The corresponding increase in urine MAC levels in the high urine C5a samples suggests that the resulting C5b fragment is capable of combining with C6-C9 to form MAC. Alternatively, high urine C5a levels may drive increased tissue damage at flare that leads to more complement activation and subsequent MAC formation. There is evidence for such a pathogenic consequence, with the high urine C5a levels being associated with more proteinuria and higher serum creatinine levels (lower glomerular filtration rate).

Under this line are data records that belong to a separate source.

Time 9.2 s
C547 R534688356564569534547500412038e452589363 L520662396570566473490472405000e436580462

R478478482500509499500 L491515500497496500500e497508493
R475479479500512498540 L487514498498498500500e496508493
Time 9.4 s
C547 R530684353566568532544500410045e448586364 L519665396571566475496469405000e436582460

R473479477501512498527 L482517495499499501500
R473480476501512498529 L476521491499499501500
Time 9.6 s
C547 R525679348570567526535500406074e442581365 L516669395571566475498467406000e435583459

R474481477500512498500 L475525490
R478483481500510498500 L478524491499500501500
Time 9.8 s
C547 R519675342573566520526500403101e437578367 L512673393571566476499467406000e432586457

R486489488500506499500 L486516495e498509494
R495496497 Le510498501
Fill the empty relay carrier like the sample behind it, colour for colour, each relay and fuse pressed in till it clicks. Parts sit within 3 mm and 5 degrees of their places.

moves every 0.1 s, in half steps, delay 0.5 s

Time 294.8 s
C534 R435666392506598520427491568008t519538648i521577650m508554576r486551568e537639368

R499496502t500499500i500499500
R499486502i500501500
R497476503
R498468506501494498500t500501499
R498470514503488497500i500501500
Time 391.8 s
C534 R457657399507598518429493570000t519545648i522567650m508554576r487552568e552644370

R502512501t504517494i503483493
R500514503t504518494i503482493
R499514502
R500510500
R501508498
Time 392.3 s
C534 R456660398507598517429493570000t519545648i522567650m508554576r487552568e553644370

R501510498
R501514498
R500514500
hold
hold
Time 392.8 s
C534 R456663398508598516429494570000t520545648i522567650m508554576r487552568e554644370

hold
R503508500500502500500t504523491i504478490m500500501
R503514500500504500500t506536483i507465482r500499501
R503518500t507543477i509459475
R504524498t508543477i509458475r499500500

These findings also have implications as to the site of complement activation. Plasma levels of C5a did not change during the LN flare interval, but interpreting this is difficult, as C5a is approximately 10 to 11 kDa and positively charged, and any C5a formed in the circulation may be freely filtered into the urine. However, plasma MAC levels also did not change and, at a molecular weight of more than 1000 kDa, any MAC formed in the circulation would likely not be readily filtered even during proteinuric states, indicating that the increases in urine C5a and MAC indeed represent intrarenal complement activation.

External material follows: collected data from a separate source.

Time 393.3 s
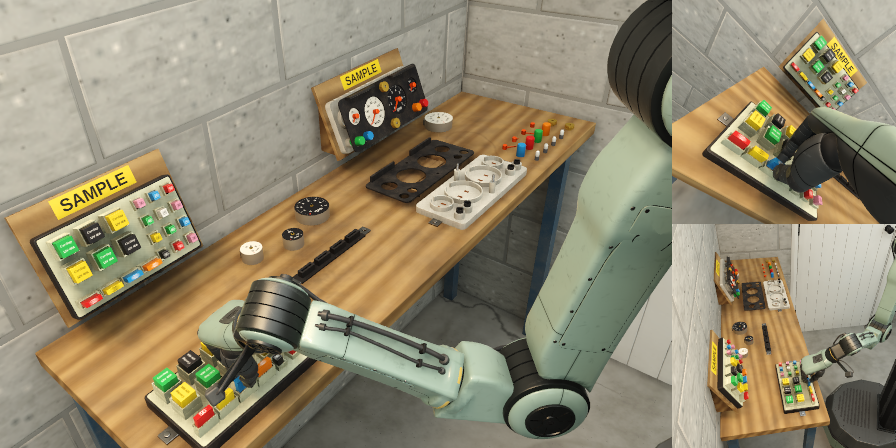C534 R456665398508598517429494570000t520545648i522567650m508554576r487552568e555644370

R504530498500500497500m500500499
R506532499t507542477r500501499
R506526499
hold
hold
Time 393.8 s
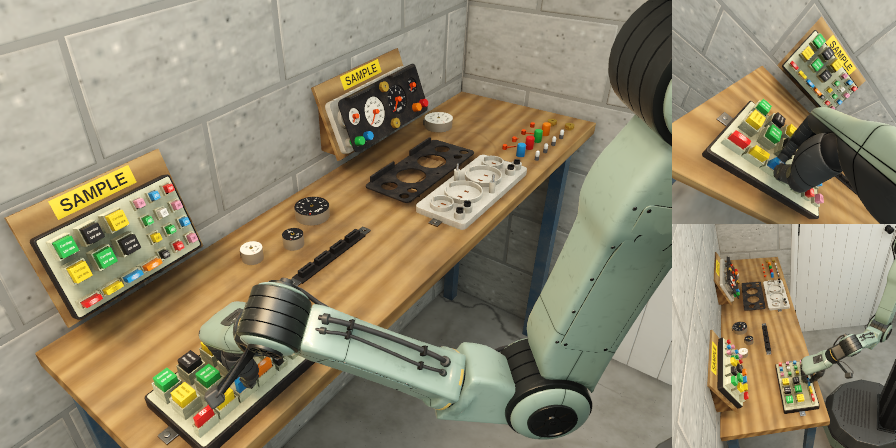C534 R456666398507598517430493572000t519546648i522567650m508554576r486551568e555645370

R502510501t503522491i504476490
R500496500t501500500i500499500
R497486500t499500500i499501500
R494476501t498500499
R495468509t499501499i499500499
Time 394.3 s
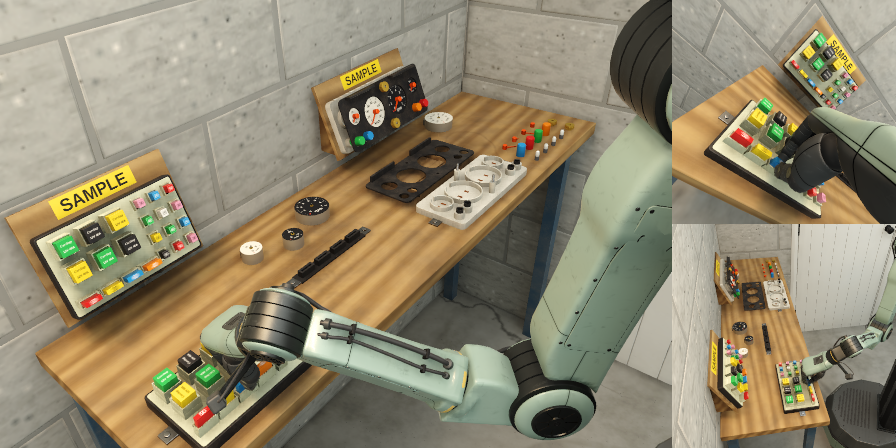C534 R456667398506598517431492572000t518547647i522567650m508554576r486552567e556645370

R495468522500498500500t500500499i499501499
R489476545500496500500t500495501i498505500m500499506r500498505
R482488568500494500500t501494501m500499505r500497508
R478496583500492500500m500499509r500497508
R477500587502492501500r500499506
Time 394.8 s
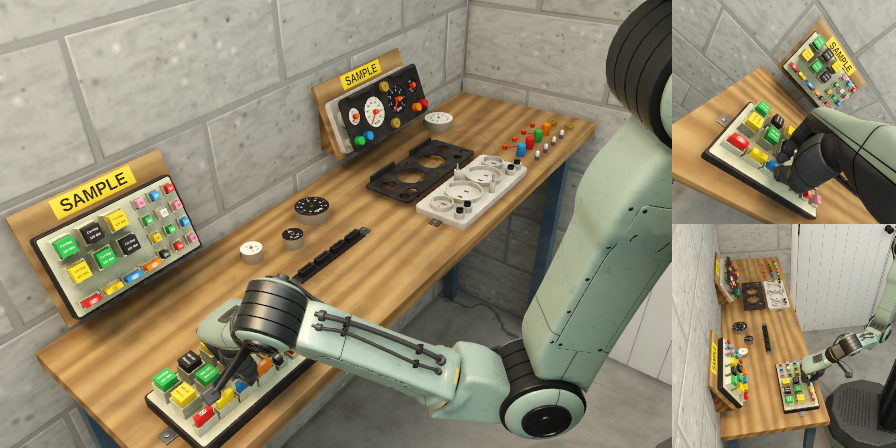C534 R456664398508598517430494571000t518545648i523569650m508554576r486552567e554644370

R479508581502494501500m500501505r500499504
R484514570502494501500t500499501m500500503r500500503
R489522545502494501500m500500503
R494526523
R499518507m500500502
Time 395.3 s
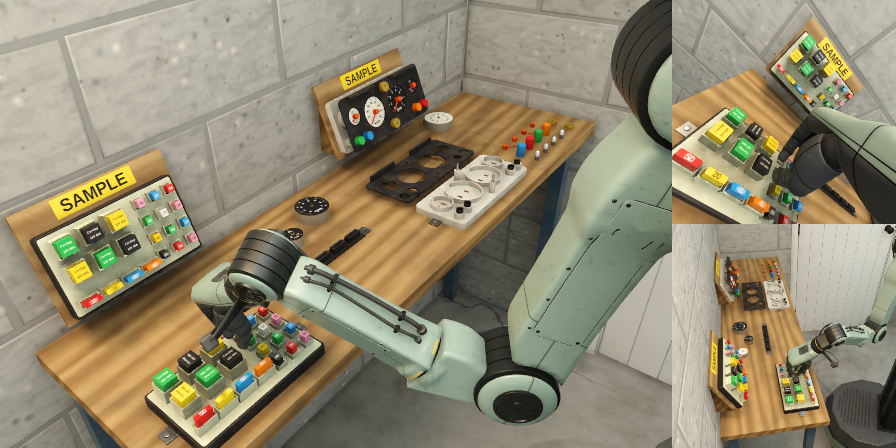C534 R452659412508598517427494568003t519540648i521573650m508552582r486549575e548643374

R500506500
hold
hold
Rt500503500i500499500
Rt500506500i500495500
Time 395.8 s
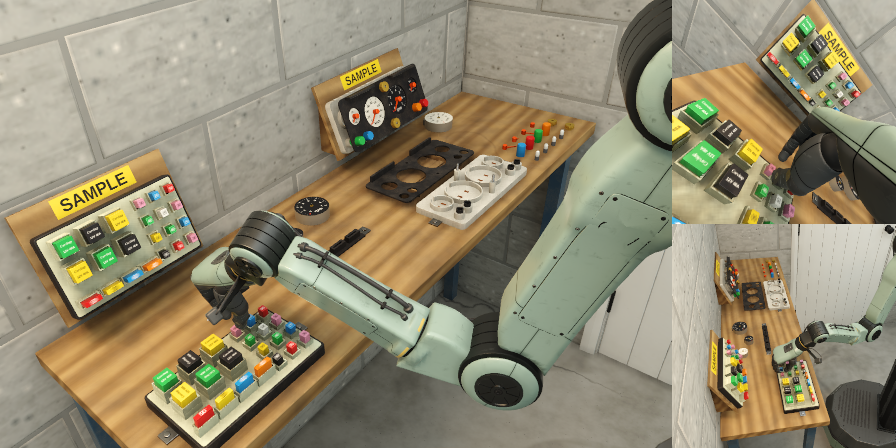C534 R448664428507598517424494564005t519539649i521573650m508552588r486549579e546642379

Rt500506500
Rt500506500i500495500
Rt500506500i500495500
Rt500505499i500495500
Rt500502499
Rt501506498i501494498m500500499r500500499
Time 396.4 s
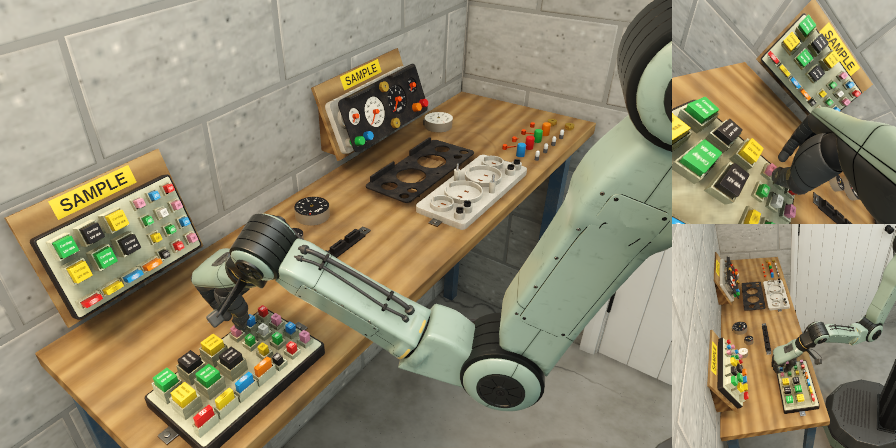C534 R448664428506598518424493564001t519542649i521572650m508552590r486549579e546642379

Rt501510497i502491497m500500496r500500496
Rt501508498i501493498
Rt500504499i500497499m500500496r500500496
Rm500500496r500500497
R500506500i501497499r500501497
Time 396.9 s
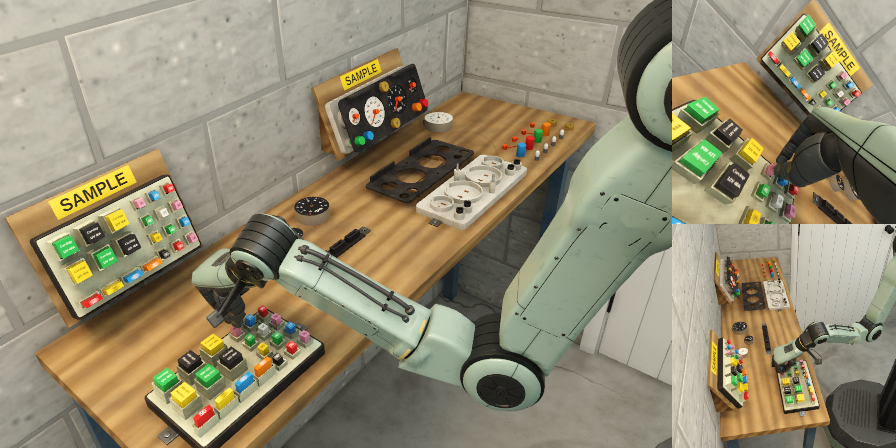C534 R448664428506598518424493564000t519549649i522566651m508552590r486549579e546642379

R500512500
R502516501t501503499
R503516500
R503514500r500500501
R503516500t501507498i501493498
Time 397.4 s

The results of this study do not show casualty between the 2404G>A C5 polymorphism and LN onset (in blacks) or high levels of C5a at LN flare. These associations may be due to other variations in genes proximal to the C5 gene that linked to the 2404G>A polymorphism. One such candidate is the gene for tumor necrosis factor receptor associated factor 1 (TRAF1), which is an important in mediating tumor necrosis factor alpha signaling. In fact, studies have identified a TRAF1/C5 locus (rs10818488) being associated with lupus in some, but not all, studies, as recently reported in a meta-analysis. Importantly, this TRAF/C5 haplotype block does not contain the 2404G>A polymorphism, and so does not account for the associations shown in the current study. Nevertheless, until causality is shown, other proximal genetic variation that may be causal should be considered.

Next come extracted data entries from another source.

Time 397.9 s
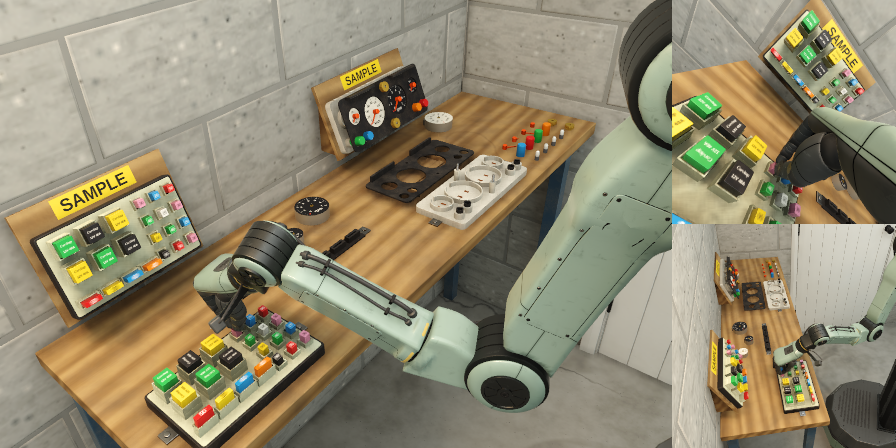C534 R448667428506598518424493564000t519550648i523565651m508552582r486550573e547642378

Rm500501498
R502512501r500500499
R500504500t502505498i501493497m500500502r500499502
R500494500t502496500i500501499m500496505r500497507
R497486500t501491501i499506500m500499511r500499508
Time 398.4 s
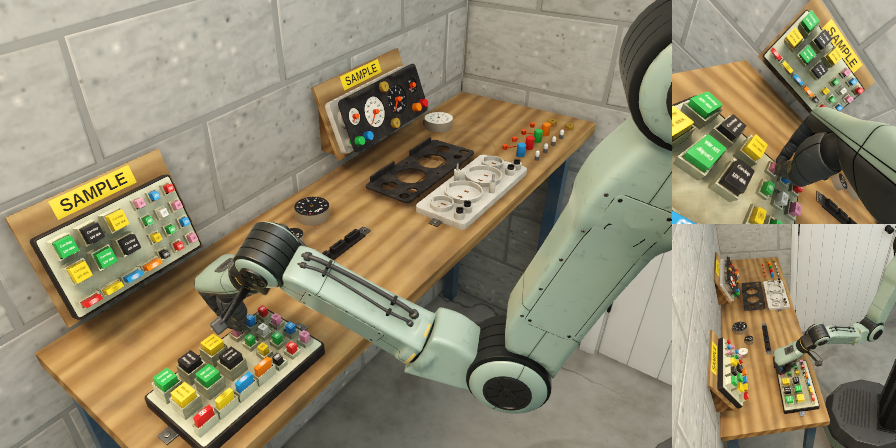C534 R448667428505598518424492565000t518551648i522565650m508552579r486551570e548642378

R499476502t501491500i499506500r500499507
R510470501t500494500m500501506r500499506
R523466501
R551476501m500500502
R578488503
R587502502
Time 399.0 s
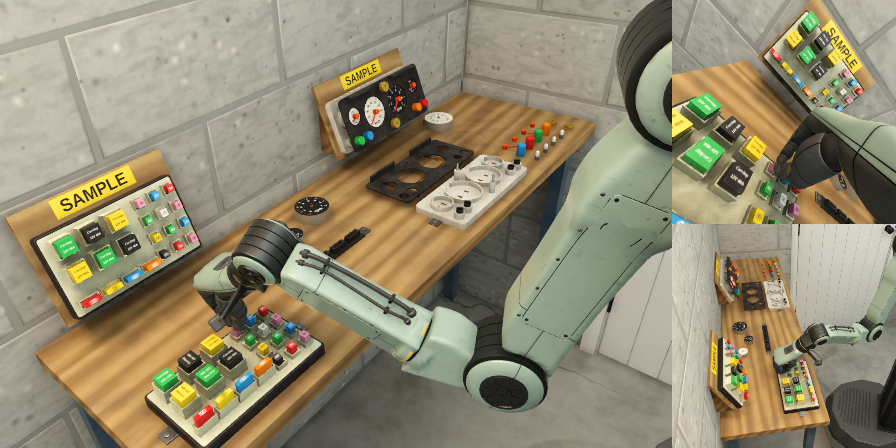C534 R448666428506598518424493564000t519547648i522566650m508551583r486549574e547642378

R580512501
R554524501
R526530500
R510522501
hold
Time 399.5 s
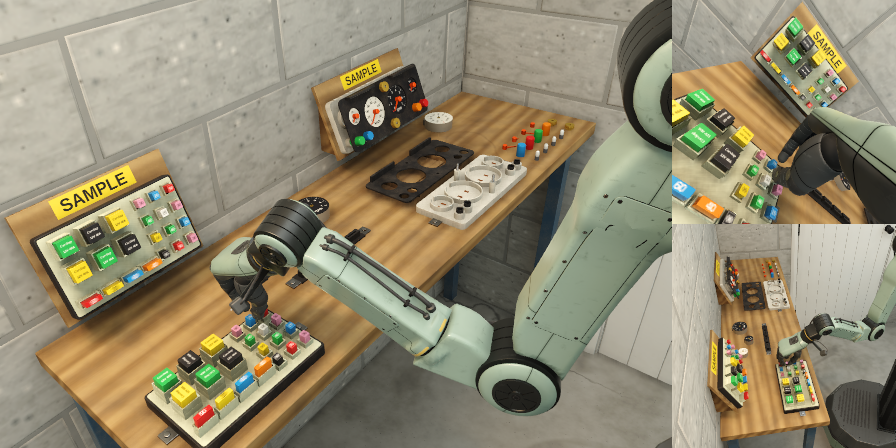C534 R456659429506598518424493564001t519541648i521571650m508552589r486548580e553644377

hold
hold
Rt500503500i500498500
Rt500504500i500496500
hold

In summary, the present study implicates the C5 2404G allele that is associated with enhanced elastase-sensitive C5a-like production as an important contributor in the pathogenesis of LN, both as a risk factor for LN onset in black lupus patients, and as a driver of high urine C5a levels and MAC levels at the time of LN flare that appear to be local and are associated with more severe LN flare. That this occurred in only approximately 25% of the LN flares in patients with the 2404-GG genotype indicates that whatever protease is cleaving this C5 variant, its involvement is sporadic. Identifying this protease along with determining the 2404G>A genotype of LN patients may be an important screening tool for determining in whom complement-based therapies, and the target of those therapies, is warranted.

Disclosure

JAT is a consultant for Alexion Pharmaceuticals.

BHR is a consultant for Alexion Pharmaceuticals, Aurinia, Callidatis, Chemocentryx, Retrophin, Novartis, Morphosys, EMD Serono, Bristol Myers Squibb, Janssen, Astra Zenica, and Omeros. The remaining authors have nothing to disclose.